REPUBLIKA.CO.ID, MANILA -- Polisi Filipina mengatakan, setidaknya 10 orang tewas dalam kekerasan yang terjadi mengiringi pemilihan umum (pemilu) pada Senin (9/5). Namun pihak berwenang menggambarkan kekerasan sebagai insiden terisolasi dan keseluruhan pemilu damai.
Seperti dilansir South China Morning Post, juru bicara pemantau pemilu nasional Kepala Inspektur Jonathan del Rosario mengatakan dalam serangan terburuk tujuh orang tewas ditembak dalam serangan fajar di Rosario ,sebuah kota yang terkenal dengan kekerasan politiknya. Di kota miskin Guindulungan, pemilih ditembak mati di sebuah Tempat Pemungutan Suara (TPS).

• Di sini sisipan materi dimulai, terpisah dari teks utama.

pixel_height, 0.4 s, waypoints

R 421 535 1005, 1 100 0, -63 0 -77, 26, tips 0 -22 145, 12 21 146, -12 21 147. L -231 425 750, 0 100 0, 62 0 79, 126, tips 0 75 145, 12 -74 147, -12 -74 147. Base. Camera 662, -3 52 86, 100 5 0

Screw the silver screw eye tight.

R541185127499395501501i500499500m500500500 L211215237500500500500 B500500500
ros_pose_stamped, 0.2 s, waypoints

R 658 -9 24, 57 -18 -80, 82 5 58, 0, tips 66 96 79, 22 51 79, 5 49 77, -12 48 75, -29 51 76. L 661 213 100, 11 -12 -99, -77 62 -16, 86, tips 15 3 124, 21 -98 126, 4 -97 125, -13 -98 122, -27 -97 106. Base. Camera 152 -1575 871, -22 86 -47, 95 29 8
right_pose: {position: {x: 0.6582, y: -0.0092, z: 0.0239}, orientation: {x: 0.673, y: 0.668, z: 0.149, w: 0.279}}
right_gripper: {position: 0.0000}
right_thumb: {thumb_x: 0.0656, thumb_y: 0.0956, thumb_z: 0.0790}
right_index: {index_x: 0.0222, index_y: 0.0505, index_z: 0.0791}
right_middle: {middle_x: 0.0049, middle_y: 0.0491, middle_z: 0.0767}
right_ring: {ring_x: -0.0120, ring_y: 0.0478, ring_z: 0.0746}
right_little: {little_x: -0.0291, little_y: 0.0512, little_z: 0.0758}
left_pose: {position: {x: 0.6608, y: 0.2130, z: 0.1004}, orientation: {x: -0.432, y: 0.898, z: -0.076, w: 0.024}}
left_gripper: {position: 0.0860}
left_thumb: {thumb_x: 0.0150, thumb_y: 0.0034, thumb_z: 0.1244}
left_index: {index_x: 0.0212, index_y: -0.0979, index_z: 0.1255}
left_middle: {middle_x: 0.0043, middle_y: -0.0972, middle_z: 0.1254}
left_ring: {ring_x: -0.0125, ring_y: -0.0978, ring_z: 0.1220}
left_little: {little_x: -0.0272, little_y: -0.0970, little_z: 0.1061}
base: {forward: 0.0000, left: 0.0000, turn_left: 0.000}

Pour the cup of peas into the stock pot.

Seorang warga di sekitar pasar di kota Cotabato juga tewas setelah sebuah granat diluncurkan di wilayah itu. Di provinsi utara Abra, juru bicara polisi provinsi Marcy Rahmat Marron mengatakan satu orang tewas dan dua luka-luka.
Di kota terdekat dari Sultan Kudarat, kubu kelompok Muslim terbesar di negara itu, 20 orang memaksa masuk ke pusat pemungutan. Mereka berupaya membawa kabur mesin pemungutan suara.
Marron menambahkan, polisi juga menangkap dua pria dan dua wanita dengan senjata setelah pertempuran di kota pegunungan Lagayan. Namun komisaris pemilihan Rowena Guanzin mengatakan kekerasan tak berdampak pada hasil pemilihan.